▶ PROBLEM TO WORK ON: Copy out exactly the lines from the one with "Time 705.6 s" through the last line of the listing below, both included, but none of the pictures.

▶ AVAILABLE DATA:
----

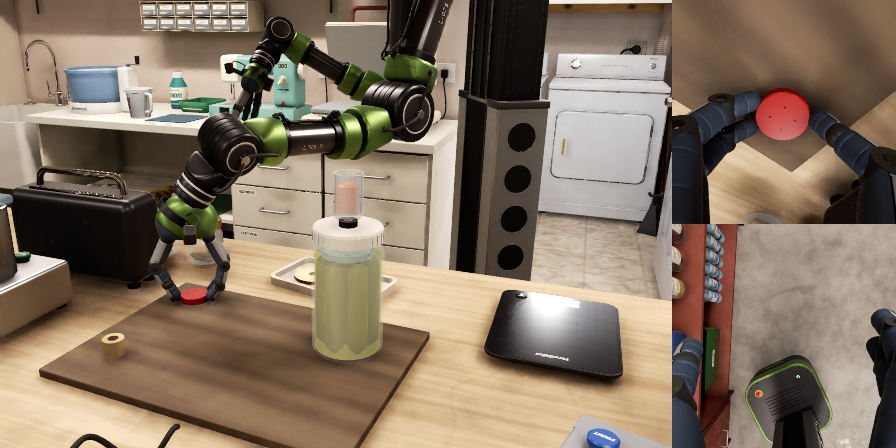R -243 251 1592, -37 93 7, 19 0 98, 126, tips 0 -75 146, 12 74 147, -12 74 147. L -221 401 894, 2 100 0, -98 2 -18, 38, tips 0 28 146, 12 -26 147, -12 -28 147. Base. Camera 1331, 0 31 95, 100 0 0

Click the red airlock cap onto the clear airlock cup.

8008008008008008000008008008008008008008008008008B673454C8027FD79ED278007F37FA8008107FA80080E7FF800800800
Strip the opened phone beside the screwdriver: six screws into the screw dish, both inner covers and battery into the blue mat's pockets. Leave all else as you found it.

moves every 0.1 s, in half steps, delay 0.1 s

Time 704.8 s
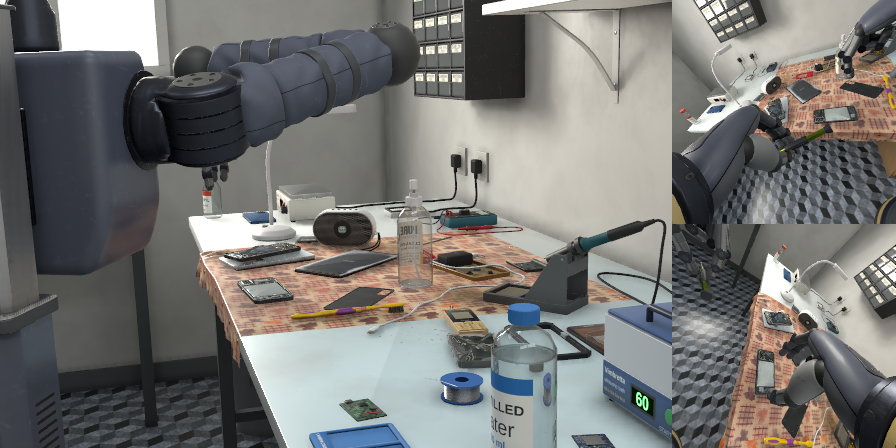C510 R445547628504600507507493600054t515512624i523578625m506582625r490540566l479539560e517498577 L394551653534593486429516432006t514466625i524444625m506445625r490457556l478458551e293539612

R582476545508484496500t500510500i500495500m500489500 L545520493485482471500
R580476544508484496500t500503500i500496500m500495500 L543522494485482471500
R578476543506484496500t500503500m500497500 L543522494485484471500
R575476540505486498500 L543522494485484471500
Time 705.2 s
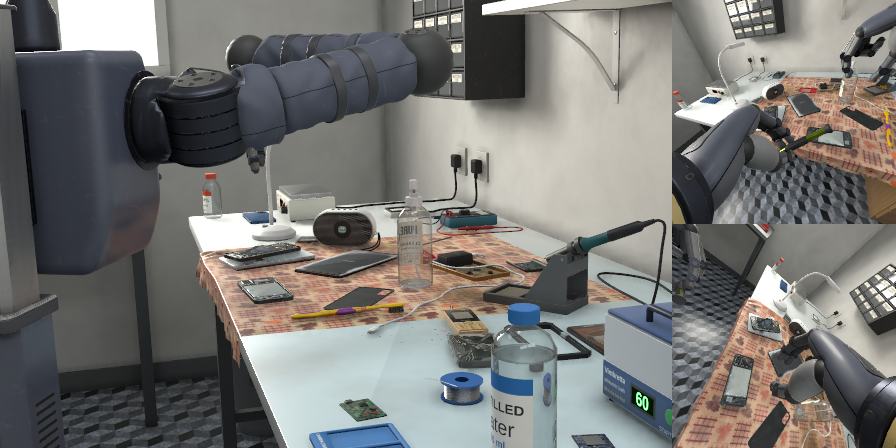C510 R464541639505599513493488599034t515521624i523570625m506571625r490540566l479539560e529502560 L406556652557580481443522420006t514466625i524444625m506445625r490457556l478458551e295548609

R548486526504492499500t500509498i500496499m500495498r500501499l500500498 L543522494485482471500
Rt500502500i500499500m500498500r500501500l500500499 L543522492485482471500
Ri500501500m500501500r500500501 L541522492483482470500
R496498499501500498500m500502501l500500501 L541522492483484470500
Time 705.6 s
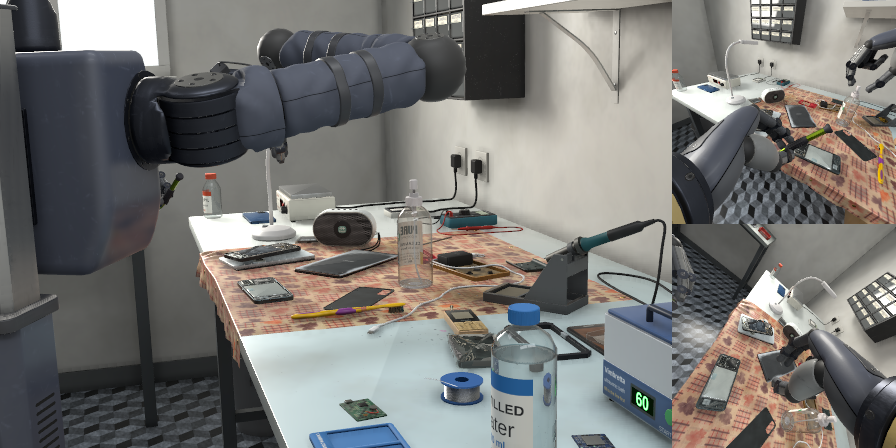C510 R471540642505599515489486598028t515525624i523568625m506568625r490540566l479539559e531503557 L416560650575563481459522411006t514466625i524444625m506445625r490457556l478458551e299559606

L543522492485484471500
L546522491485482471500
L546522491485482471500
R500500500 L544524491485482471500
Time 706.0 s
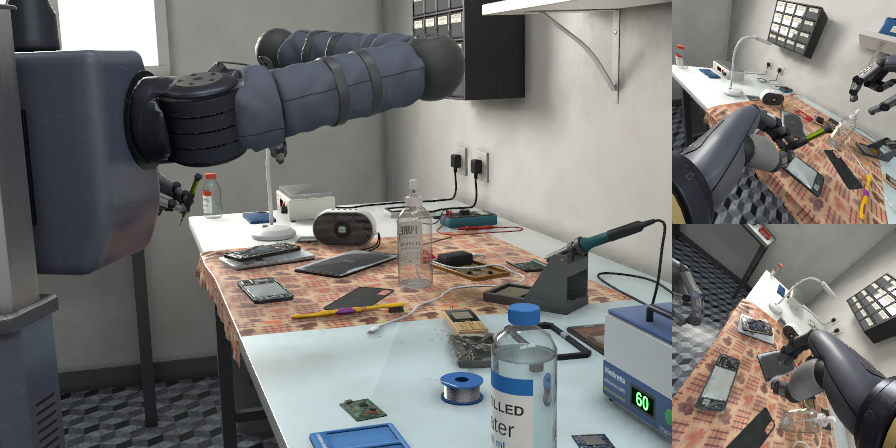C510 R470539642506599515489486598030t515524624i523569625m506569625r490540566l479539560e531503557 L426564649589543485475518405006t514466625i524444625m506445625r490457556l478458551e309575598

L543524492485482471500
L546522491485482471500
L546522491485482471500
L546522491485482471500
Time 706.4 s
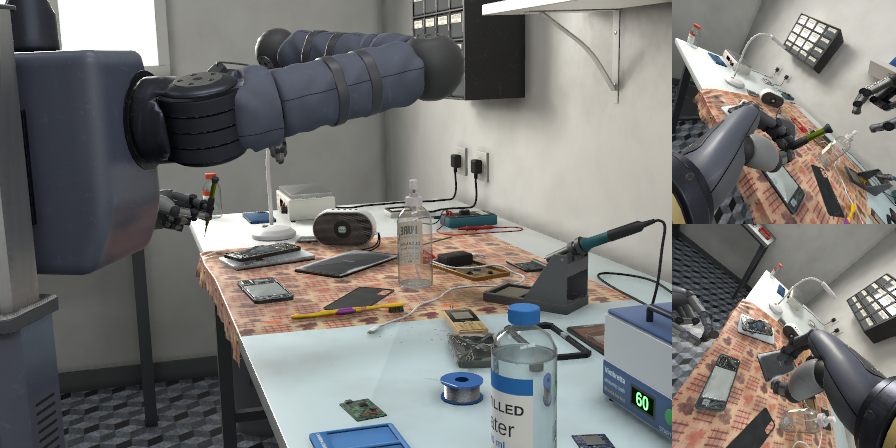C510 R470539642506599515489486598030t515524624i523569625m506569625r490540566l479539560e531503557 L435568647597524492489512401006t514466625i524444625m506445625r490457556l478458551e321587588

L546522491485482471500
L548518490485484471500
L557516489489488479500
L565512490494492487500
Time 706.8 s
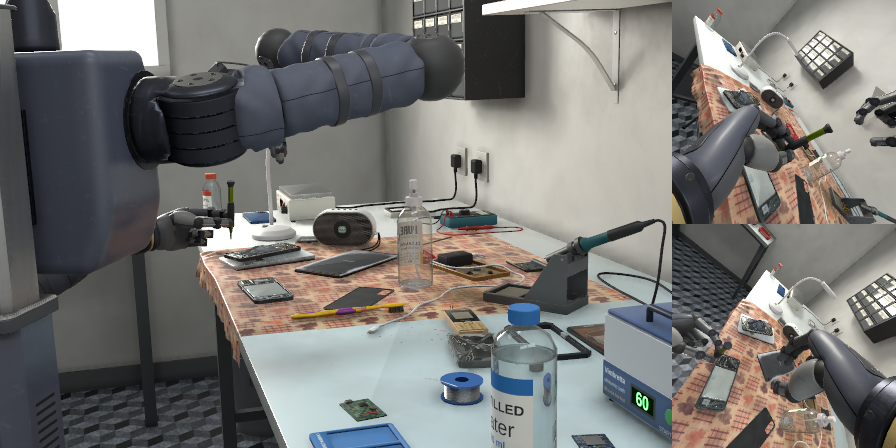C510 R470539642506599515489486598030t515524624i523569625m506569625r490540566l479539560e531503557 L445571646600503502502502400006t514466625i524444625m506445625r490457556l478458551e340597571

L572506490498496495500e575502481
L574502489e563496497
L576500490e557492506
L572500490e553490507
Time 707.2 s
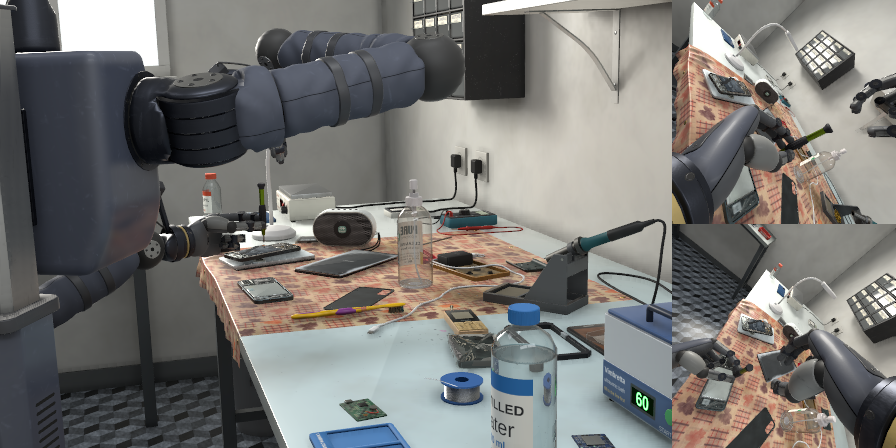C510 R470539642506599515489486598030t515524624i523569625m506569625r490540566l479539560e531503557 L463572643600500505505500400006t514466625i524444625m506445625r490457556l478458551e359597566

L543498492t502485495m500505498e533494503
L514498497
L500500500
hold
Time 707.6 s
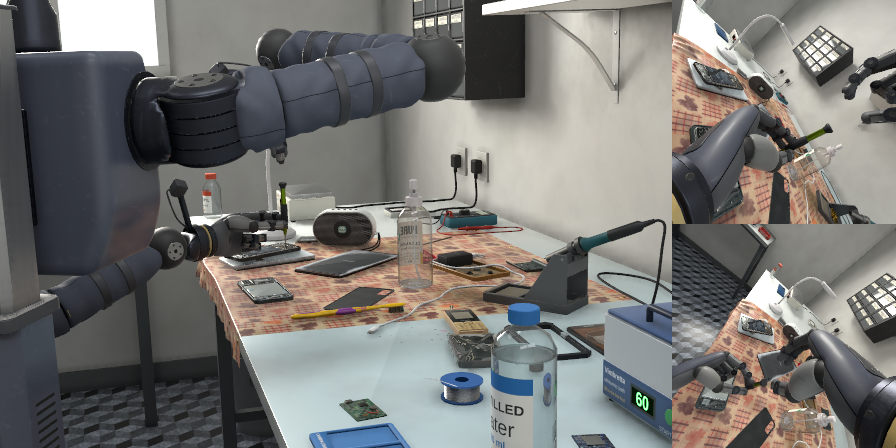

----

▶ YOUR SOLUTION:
Time 705.6 s
C510 R471540642505599515489486598028t515525624i523568625m506568625r490540566l479539559e531503557 L416560650575563481459522411006t514466625i524444625m506445625r490457556l478458551e299559606

L543522492485484471500
L546522491485482471500
L546522491485482471500
R500500500 L544524491485482471500
Time 706.0 s
C510 R470539642506599515489486598030t515524624i523569625m506569625r490540566l479539560e531503557 L426564649589543485475518405006t514466625i524444625m506445625r490457556l478458551e309575598

L543524492485482471500
L546522491485482471500
L546522491485482471500
L546522491485482471500
Time 706.4 s
C510 R470539642506599515489486598030t515524624i523569625m506569625r490540566l479539560e531503557 L435568647597524492489512401006t514466625i524444625m506445625r490457556l478458551e321587588

L546522491485482471500
L548518490485484471500
L557516489489488479500
L565512490494492487500
Time 706.8 s
C510 R470539642506599515489486598030t515524624i523569625m506569625r490540566l479539560e531503557 L445571646600503502502502400006t514466625i524444625m506445625r490457556l478458551e340597571

L572506490498496495500e575502481
L574502489e563496497
L576500490e557492506
L572500490e553490507
Time 707.2 s
C510 R470539642506599515489486598030t515524624i523569625m506569625r490540566l479539560e531503557 L463572643600500505505500400006t514466625i524444625m506445625r490457556l478458551e359597566

L543498492t502485495m500505498e533494503
L514498497
L500500500
hold
Time 707.6 s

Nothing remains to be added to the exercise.